Multiple factors have been shown to alter intestinal barrier function, including LPS. Studies have demonstrated that LPS impairs intestinal barrier function in vitro and vivo models of IBD [2224]. LPS binding to TLR4 results in the activation of NF-κB, causes the release of pro-inflammatory cytokines and significantly disrupted intestinal barrier function that contributes to the IBD [22, 23]. TLR4 was up-regulated in animals [22, 23] and humans [24] with IBD. Mice with a mutation in the TLR4 gene was observed to have reduced IBD severity [23]. Therefore, targeting TLR4 provides a promising intervention strategy to reduce the expression of inflammatory mediators induced by these pathologies. As mentioned above, we found that the mRNA and protein levels of TLR4 were up-regulated in LPS-induced Caco-2 cells. The pre-treatment of wogonin reduced the expression of TLR4, which might be a reason for anti-inflammatory effects in Caco-2 cells.

Activation of TLR4 signaling in the plasma membrane by LPS stimulates NF-κB pathway through the formation of MyD88-IRAK-TRAF6-TAK1 signaling complex. TLR4 was recruited to MyD88 and TAK1 after being stimulated by LPS, after that it dissociated from the receptor presumably to bifurcate the NF-κB-dependent cascade and initiates downstream inflammatory signaling [25, 26]. Therefore, MyD88 and TAK1 serve as a key TLR4 adaptor protein, linking the receptors to downstream kinases, suggesting that MyD88 and TAK1 act as specific targets for TLR4-induced inflammatory responses. The present results showed that wogonin significantly suppressed the LPS-induced expressions of MyD88 and p-TAK1 in Caco-2 cells. Moreover, wogonin also decreased the formation of the complexes of TLR4 with MyD88 and TAK1, which indicated that wogonin, could disturb the association of TLR4 with its adaptors, leading to inactivation of TLR4 in LPS-induced Caco-2 cells.
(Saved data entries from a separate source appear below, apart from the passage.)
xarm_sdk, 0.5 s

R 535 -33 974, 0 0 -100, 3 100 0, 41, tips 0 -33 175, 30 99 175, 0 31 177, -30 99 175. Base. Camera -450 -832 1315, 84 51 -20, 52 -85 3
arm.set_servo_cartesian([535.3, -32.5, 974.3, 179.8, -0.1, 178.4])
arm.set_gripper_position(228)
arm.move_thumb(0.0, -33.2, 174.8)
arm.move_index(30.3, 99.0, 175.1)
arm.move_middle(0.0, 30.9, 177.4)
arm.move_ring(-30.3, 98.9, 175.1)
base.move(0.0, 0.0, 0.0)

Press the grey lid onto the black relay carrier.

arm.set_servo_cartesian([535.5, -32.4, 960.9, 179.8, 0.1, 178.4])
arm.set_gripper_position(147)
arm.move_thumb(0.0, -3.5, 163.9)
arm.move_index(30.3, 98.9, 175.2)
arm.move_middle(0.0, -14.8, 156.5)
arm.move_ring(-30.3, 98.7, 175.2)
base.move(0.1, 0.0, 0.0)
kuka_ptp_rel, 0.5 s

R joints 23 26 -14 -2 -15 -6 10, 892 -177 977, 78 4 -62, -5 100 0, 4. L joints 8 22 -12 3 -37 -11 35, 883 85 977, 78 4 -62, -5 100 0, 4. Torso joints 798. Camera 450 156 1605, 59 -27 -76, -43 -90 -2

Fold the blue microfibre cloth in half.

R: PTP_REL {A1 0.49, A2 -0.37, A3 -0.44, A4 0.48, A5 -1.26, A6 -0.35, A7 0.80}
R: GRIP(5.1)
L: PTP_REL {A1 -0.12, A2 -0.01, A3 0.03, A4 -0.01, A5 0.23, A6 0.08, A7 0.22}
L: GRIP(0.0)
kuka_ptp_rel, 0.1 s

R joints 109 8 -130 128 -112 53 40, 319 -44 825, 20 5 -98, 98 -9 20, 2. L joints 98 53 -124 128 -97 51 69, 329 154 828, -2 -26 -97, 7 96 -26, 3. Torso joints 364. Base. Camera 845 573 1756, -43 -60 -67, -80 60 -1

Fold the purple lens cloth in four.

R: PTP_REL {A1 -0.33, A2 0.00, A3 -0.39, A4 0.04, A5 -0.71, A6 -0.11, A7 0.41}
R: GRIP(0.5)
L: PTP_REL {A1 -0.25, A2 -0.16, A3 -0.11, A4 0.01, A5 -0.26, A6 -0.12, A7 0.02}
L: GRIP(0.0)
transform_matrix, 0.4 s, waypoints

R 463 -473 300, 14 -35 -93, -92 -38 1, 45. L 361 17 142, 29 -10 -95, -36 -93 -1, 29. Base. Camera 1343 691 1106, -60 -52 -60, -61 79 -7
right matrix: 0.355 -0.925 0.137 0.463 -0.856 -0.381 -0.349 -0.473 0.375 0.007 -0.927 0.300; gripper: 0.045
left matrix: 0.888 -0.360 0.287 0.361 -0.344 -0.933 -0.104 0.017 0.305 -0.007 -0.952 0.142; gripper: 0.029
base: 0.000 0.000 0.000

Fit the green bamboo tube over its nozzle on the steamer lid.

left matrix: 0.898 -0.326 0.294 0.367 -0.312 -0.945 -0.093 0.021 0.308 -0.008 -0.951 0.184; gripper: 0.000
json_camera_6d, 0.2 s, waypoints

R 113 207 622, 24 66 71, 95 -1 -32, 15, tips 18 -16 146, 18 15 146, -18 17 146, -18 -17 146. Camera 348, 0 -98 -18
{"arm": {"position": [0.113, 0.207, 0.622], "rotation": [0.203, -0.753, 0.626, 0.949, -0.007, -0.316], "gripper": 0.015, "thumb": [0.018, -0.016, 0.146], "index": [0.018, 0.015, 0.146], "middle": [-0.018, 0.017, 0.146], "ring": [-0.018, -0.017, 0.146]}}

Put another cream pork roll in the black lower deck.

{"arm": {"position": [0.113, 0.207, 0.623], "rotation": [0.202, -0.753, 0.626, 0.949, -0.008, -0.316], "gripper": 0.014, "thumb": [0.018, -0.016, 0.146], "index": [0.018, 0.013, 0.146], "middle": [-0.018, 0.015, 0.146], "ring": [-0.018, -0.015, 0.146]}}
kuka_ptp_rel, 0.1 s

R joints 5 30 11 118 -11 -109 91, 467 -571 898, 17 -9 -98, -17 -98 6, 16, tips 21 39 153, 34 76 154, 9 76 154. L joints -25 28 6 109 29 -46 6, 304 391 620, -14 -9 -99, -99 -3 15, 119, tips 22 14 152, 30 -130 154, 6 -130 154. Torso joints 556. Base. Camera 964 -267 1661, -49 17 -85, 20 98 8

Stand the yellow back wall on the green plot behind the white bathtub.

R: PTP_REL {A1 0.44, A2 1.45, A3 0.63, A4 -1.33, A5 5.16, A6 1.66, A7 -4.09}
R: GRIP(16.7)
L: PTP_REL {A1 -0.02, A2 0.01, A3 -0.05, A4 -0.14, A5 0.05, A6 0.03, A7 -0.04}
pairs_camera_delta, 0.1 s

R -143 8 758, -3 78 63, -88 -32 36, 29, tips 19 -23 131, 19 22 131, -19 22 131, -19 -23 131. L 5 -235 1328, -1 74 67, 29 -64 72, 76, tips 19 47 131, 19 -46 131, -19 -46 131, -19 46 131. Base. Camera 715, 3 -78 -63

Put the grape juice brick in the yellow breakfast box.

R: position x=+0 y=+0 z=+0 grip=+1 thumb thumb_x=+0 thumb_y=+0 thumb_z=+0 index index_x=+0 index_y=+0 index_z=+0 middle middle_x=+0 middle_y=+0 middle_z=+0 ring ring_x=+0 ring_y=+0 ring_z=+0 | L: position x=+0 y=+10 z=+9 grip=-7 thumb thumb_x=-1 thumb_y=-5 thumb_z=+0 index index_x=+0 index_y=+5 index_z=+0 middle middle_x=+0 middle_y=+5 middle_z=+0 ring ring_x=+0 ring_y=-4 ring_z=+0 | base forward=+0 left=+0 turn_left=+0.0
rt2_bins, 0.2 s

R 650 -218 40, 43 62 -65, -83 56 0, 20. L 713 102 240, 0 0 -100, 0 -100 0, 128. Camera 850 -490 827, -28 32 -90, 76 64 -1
In conclusion, wogonin may inhibit TLR4-dependent inflammatory responses in LPS-induced Caco-2 cells, which may support the use of wogonin for the treatment of IBD. Further studies are required to explore potential efficacy of wogonin in the animal model of IBD against the inflammatory responses and impairment in intestinal barrier function.